18/02/2026
A really bad habit I used to have…
Was telling myself I’d catch up later. 🤥
If I missed a session, I’d do extra the next day. 😰
If the week got busy, I’d stay up late tomorrow to get on top of things. 😴
If I felt behind, I’d “sort it out on Sunday.” 💭
Catching up became my default setting whenever I felt stressed or overwhelmed. 😖
Instead of dealing with what was in front of me, I’d withdraw.
Distance myself.
And to justify the guilt, I’d tell myself:
“I’ll catch up later.”
It wasn’t until I started running a few years ago that it really exposed what I was doing. 🤔
You can’t just catch up with running. 🏃🏻♂️
With lifting weights, you can sometimes adjust things.🏋️
Train different body parts on successive days.
Add a bit more volume next session.
Not optimal, but more manageable.
Running doesn’t work like that. ❌
You can’t miss sessions and then cram 30km in at the end of the week.
Before you know it, you’re stacking sessions on tired legs.
Recovery suffers.
Injury risk goes through the roof. 🤕
You end up building fatigue faster than actual fitness. 🪫
And it opened my eyes I was doing the same thing in other areas of my life. 👀
Delaying difficult conversations.
Avoiding decisions.
Pushing tasks back.
Telling myself I’d handle it when things calmed down.

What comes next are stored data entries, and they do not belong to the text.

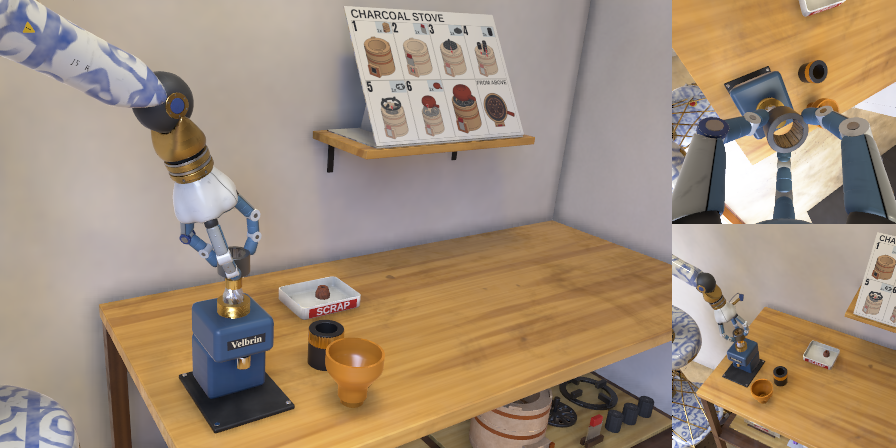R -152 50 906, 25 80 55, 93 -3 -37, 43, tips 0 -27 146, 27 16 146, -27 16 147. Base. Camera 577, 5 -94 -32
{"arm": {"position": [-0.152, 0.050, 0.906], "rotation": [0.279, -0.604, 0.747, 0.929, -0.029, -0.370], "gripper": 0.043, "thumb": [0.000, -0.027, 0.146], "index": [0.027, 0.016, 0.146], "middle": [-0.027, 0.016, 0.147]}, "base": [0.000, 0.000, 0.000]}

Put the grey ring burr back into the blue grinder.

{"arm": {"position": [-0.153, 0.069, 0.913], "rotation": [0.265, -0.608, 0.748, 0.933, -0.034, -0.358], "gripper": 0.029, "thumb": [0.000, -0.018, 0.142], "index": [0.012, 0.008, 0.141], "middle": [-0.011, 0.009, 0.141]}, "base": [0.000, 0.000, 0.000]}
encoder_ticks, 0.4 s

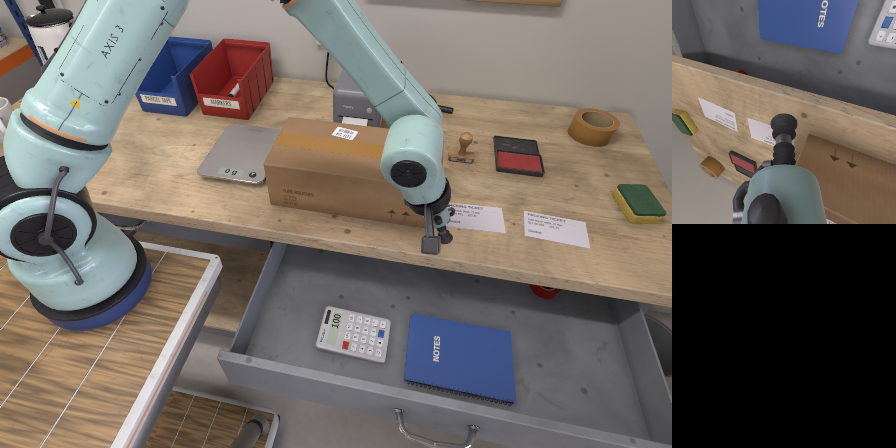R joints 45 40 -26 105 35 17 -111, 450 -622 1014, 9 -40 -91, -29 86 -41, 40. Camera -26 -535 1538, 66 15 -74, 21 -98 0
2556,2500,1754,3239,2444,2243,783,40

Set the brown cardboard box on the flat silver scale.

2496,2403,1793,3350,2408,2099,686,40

But it doesn’t work like that.
Work keeps piling up. 💻
Family takes priority. 👧🏼
Life has a way of filling very gap you leave open. ⏰
Putting things off doesn’t make them lighter. 🪶
It makes them grow. 🧱
And by the time you finally deal with it,
It costs far more mentally, emotionally and physically
Than if you’d handled it properly in the first place. 🤦🏼♂️
I still catch myself wanting to slip into that pattern when things feel busy.
The difference now is I recognise it faster.
Because catching up isn’t about time management. ⌚️
It’s about emotional management. 🧘🏻♂️
Of course, planning and organisation makes things easier. 📝
But standards are what remove the constant negotiation you have with yourself. 🧠
They mean showing up, regardless of how you feel or whether it’s convenient.